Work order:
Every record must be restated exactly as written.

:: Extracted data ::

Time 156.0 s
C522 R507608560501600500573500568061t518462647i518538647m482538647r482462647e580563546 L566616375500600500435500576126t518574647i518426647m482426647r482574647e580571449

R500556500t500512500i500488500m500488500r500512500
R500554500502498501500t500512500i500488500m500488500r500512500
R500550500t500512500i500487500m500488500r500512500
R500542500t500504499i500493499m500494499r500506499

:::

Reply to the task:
Time 156.0 s
C522 R507608560501600500573500568061t518462647i518538647m482538647r482462647e580563546 L566616375500600500435500576126t518574647i518426647m482426647r482574647e580571449

R500556500t500512500i500488500m500488500r500512500
R500554500502498501500t500512500i500488500m500488500r500512500
R500550500t500512500i500487500m500488500r500512500
R500542500t500504499i500493499m500494499r500506499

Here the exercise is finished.